Die Szene ging in den chinesischen sozialen Medien viral und verbreitete sich anschließend weltweit: Eine asiatische Streamerin wurde live im Stream mit ihrem wahren Gesicht konfrontiert, nachdem der Filter, den sie auf ihrer Streaming-Plattform verwendete, plötzlich versagt hatte. Innerhalb weniger Sekunden erschien die Frau, die normalerweise einen retuschierten Teint präsentierte, mit einem völlig anderen Gesicht, was bei ihren Followern Erstaunen und teils Spott auslöste.
Wenn die Realität die virtuelle Welt einholt
Der Fehler ereignete sich während eines Livestreams auf Douyin (der chinesischen Version von TikTok), wie mehrere Medien, darunter die New York Post und Yahoo Entertainment , berichteten.
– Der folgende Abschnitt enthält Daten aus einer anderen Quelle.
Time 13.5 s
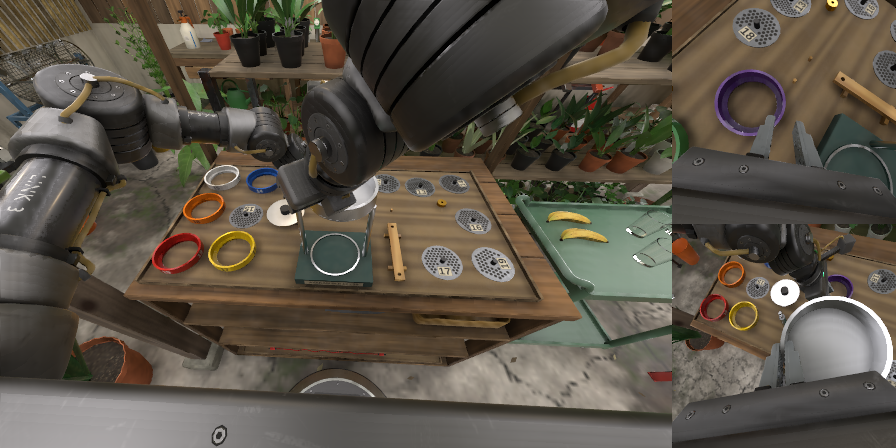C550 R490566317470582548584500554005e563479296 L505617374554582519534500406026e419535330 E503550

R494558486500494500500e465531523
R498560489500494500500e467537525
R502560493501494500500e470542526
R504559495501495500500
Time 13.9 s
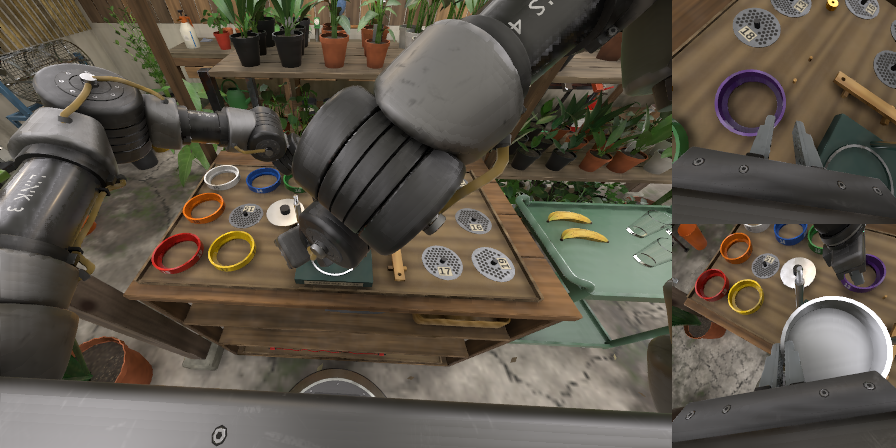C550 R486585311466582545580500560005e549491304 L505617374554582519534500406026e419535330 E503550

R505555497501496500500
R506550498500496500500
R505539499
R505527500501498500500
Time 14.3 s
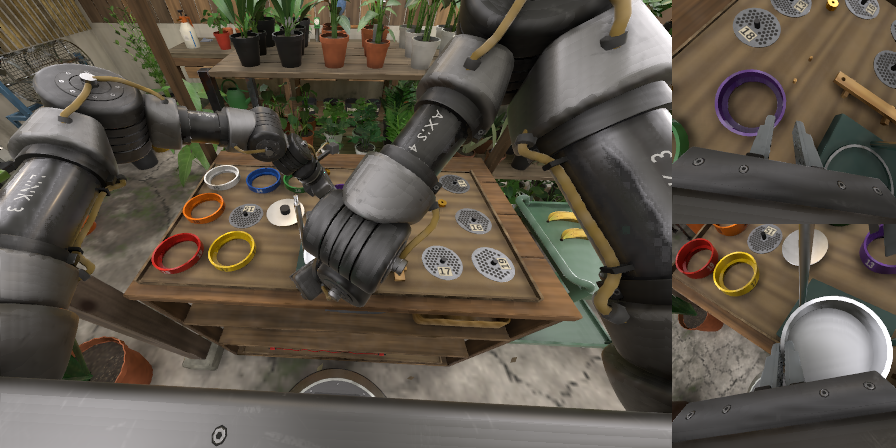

Auf X (ehemals Twitter) geteilte Clips zeigen den genauen Moment, in dem der Filter deaktiviert wird: Das Gesicht der Streamerin verändert sich abrupt und enthüllt Züge, die sich deutlich von denen ihrer Fans unterscheiden.
Eine chinesische Streamerin verlor Berichten zufolge 140.000 Follower, nachdem ihr Beauty-Filter während eines Livestreams plötzlich versagte und ihr wahres Gesicht enthüllte 😶 pic.twitter.com/AvlC8fC2JG
— Clown World™ 🤡 (@ClownWorld) 16. Februar 2026
Ein versehentlicher „Catfish“, der die Internetnutzer spaltet
Der Vorfall löste umgehend eine Flut von Reaktionen aus. Einige Nutzer warfen der Frau „Catfishing“ vor – also die absichtliche Falschdarstellung ihres Aussehens. Hunderte spöttische Kommentare überschwemmten die sozialen Medien, und die Frau verlor Berichten zufolge innerhalb weniger Tage fast 140.000 Follower (diese Zahl ist jedoch noch nicht bestätigt).
Allerdings schlossen sich nicht alle der Kritik an. Einige Internetnutzer verteidigten die Designerin: „Selbst wenn sie über ihr Aussehen lügt, ist sie ohne Filter viel hübscher“, schrieb jemand. Andere wiesen darauf hin, wie enorm der Druck auf Influencer in China ist, gut auszusehen, wo digitale Perfektion zur Norm geworden ist.
Die Filterbesessenheit, ein alles andere als isoliertes Phänomen.
Die weitverbreitete Verwendung von „Verschönerungsfiltern“ auf asiatischen Plattformen ist seit einigen Jahren Gegenstand von Debatten. Bereits 2019 sorgte eine andere Streamerin, bekannt unter dem Pseudonym „Eure Hoheit Qiao Biluo“, für einen Skandal, indem sie ohne ihre „magischen“ Filter auftrat – und damit enthüllte, dass sie in Wirklichkeit eine reife Frau hinter dem Avatar einer „jungen digitalen Göttin“ war.
Diese Vorfälle verdeutlichen die zunehmende Verschwimmung der Grenze zwischen digitalem Image und Realität. In einer Zeit, in der sich Gesichter mithilfe von Technologie nach Belieben verändern lassen, gewinnen Fragen der Transparenz, Authentizität und sogar der psychischen Gesundheit sowohl für Influencer als auch für ihre Follower an Bedeutung.
Letztlich verdeutlicht dieser Fall, wie „virtuelle Schönheit“ zum Gefängnis werden kann. Während manche darin lediglich eine Geschichte zerbrochener Illusionen sehen, betonen andere eine wichtige Erkenntnis: Hinter jedem „gefilterten“ Gesicht verbirgt sich oft ein Mensch, der unter enormem Druck steht, zu gefallen und in einer Welt zu überleben, in der das Aussehen wichtiger ist denn je.